Omniscia Bonq Audit

trove Static Analysis Findings

trove Static Analysis Findings

TRO-01S: Inexistent Sanitization of Input Addresses

Description:

The linked function(s) accept address arguments yet do not properly sanitize them.

Impact:

The presence of zero-value addresses, especially in constructor implementations, can cause the contract to be permanently inoperable. These checks are advised as zero-value inputs are a common side-effect of off-chain software related bugs.

Example:

contracts/trove.sol
55constructor(
56 address _factory,
57 address _token,
58 address _troveOwner
59) Ownable() {
60 _transferOwnership(_troveOwner);
61 _grantRole(OWNER_ROLE, _troveOwner);
62 _grantRole(OWNER_ROLE, _factory);
63 factory = ITroveFactory(_factory);
64 token = IERC20(_token);
65 TOKEN_PRECISION = 10**(IERC20Metadata(_token).decimals());
66 liqTokenRateSnapshot = factory.liquidationPool(_token).liqTokenRate();
67 // allow the fee recipient contract to transfer as many tokens as it wants from the trove
68 factory.stableCoin().approve(address(factory.feeRecipient()), MAX_INT);
69}

Recommendation:

We advise some basic sanitization to be put in place by ensuring that each address specified is non-zero.

Alleviation:

The Bonq Protocol team has introduced sufficient checks validating that the input addresses cannot be zero.

TRO-02S: Improper Invocations of EIP-20 transfer / transferFrom

Description:

The linked statements do not properly validate the returned bool values of the EIP-20 standard transfer & transferFrom functions.
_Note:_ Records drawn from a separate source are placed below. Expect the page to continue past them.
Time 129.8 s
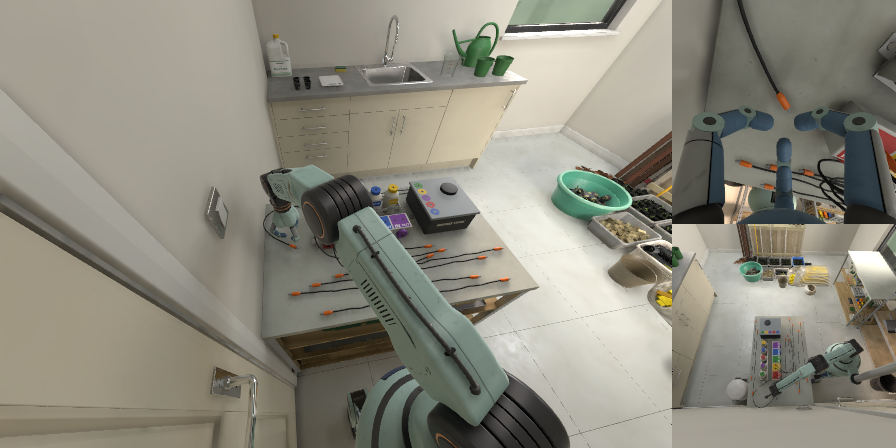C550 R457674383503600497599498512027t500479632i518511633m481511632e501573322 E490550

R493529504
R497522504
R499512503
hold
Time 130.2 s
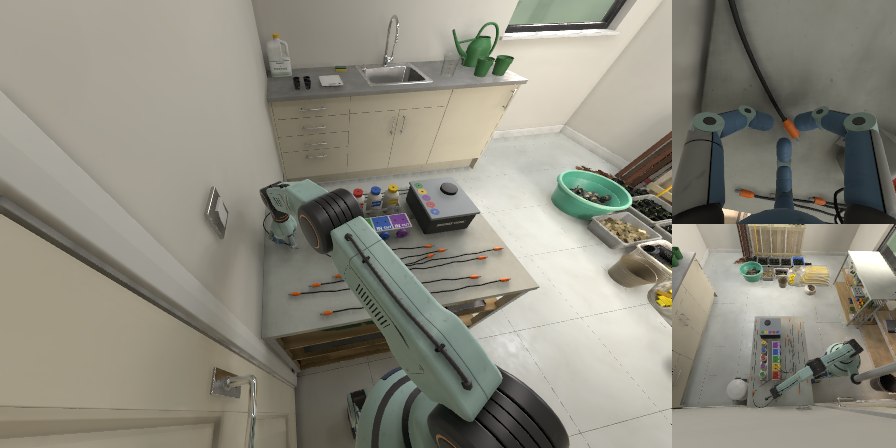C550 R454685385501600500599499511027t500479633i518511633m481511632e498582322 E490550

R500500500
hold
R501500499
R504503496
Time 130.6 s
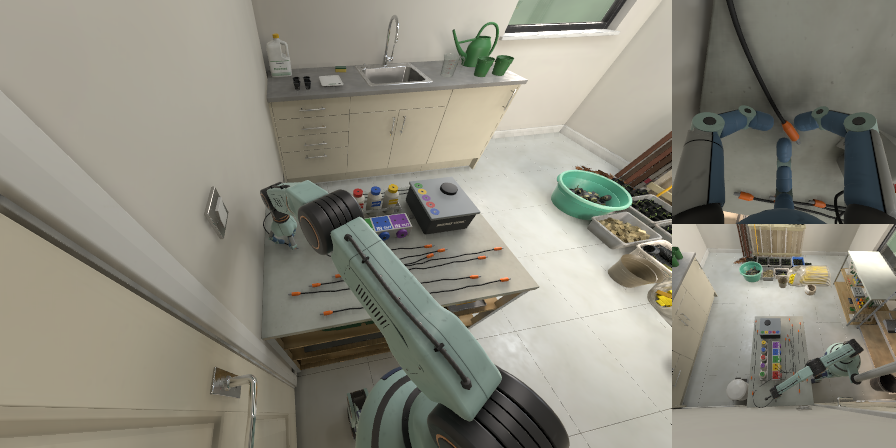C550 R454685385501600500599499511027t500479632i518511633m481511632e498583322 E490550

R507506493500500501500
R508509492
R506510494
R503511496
As the standard dictates, callers must not assume that false is never returned.

Impact:

If the code mandates that the returned bool is true, this will cause incompatibility with tokens such as USDT / Tether as no such bool is returned to be evaluated causing the check to fail at all times. On the other hand, if the token utilized can return a false value under certain conditions but the code does not validate it, the contract itself can be compromised as having received / sent funds that it never did.

Example:

contracts/trove.sol
210factory_cache.stableCoin().transfer(_recipient, _amount);

Recommendation:

Since not all standardized tokens are EIP-20 compliant (such as Tether / USDT), we advise a safe wrapper library to be utilized instead such as SafeERC20 by OpenZeppelin to opportunistically validate the returned bool only if it exists in each instance.

Alleviation:

The Bonq Protocol team has introduced the usage of OpenZeppelin's SafeERC20 library for transfer and transferFrom invocations.